Thoughts on "Zero Charisma"

So The Wench and I have just come back from watching Zero Charisma, the crowdfunded nerd-comedy about a D&D guy.  For those of you uninformed about the film, its a story about a guy with very low social skills, living with his grandma, no decent job, never had a girlfriend, but runs a game twice a week with a stable of other similar social-retards.  Then everything changes when a new guy joins the group, who's more of a hipster-nerd, with a social life, hot girlfriend, has impeccable geek-cred (runs a famous geek website) but still has a life, and starts to encourage the rest of the group to get out of their shells.  Everyone except the main character starts to do so; main-dude sees hipster-geek as his "nemesis", becomes jealous, things spiral out of control, and hilarity ensues.

Both The Wench and I agree that the movie is very funny, unlike, oh, EVERY SINGLE OTHER GAMING MOVIE I EVER SAW.  I generally can't stand movies, fan-films or webcomics about gaming geeks; they're usually unfunny, stupidly self-referential, and tend to be more about mild ribbing while still implying that geeks are pretty darn wonderful instead of some kind of meaningful satire.  You know what all those movies and webcomics remind me of? When Evangelical Christians try to make humour "poking fun" at themselves.

This movie avoids that trap: it points out that in fact, geek culture is pretty fucking awful sometimes and the people in it are shitty.  Even hipster-geek is fairly shitty, though far less so than his counterpart.
They're also realistic, within certain limits; watching it we saw characters that we immediately identified with actual people we know (though it also reminded us in some ways just how different RPG-geeks here in Uruguay are from the ones in North America; there's no one here that I would be perfectly able to identify with the main character, while there are half a dozen geeks I remember from Canada that would immediately fit the bill).

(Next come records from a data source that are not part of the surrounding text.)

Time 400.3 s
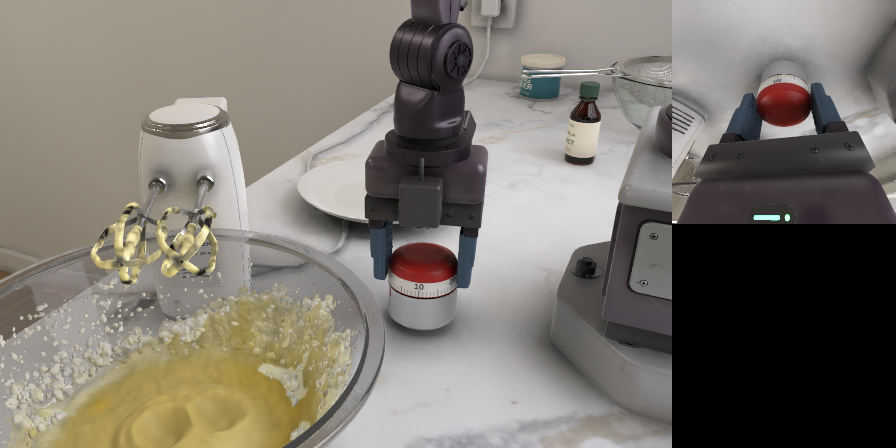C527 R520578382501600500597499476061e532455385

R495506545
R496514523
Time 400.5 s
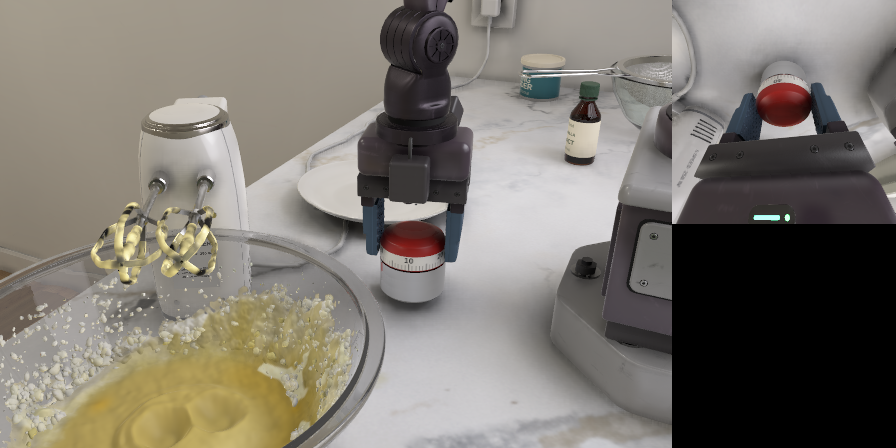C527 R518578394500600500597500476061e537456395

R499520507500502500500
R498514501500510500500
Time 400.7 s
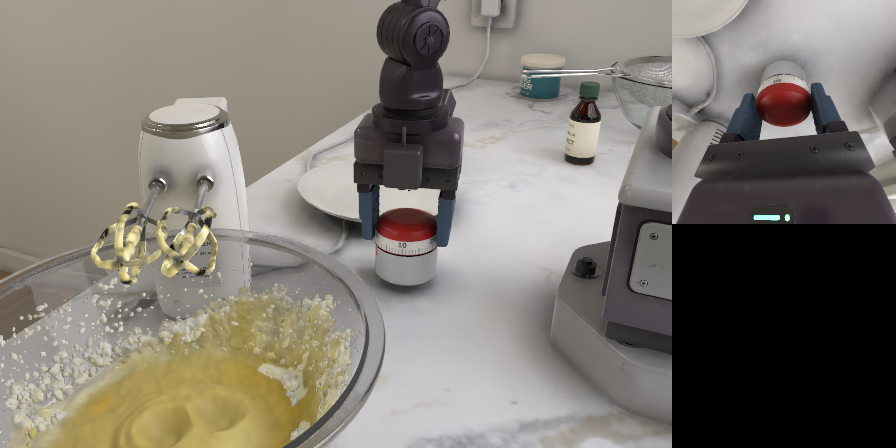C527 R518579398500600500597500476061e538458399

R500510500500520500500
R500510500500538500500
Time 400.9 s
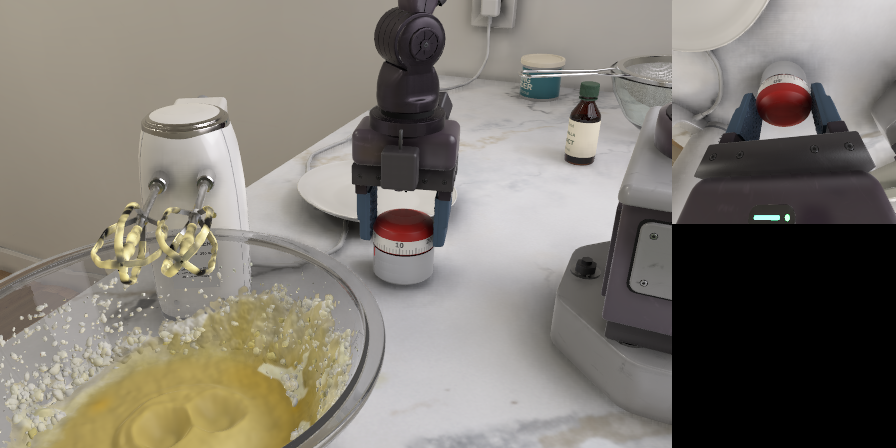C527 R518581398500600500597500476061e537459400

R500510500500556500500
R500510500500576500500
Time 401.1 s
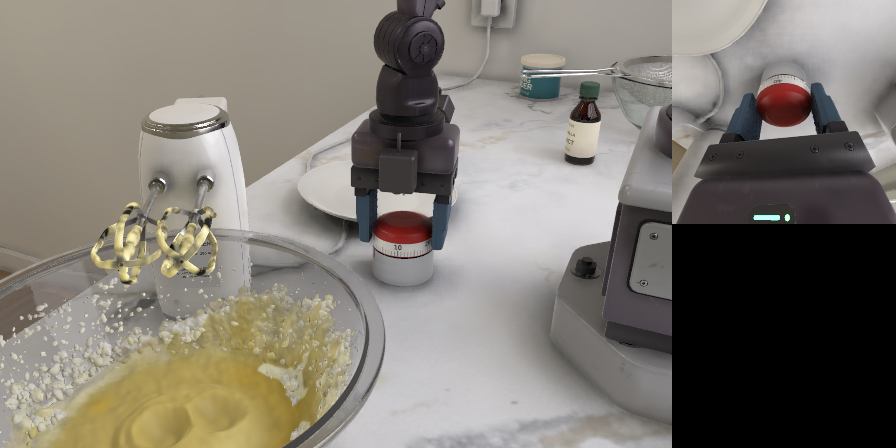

Nor does anyone really end up "learning a valuable lesson". By the end of the film, while people have changed, main-geek guy has in no significant way "turned around his life" (no, he doesn't get a girl, nor does he figure out how to be normal with people), nor for that matter does hipster-geek figure out that the slavering Lawncrappers are actually wonderful people that should be tolerated (quite the contrary, he realizes just how fucked up they are, and that its by their own choice).

So yes, its awesome for all that.

What's more, its awesome because it takes a look at how geek culture is evolving; it doesn't really manage to do this in a very nuanced way, but within the specter of RPGs it looks at how the mainstreaming of all things previously "nerdy" is making geek-culture less and less the safe-haven for Lawncrappers it once was.
More interestingly still, it raises up the question of "who is a real nerd"?  This is a topic that's been a big deal the past couple of years, with accusations flying left and right about "fake geeks" (and that particularly toxic variant, "fake geek girls") being used to mean anyone who somehow doesn't pass the user's personal litmus-test of geekdom (which usually involves being in some way sufficiently separated from mainstream society, when you get right down to it).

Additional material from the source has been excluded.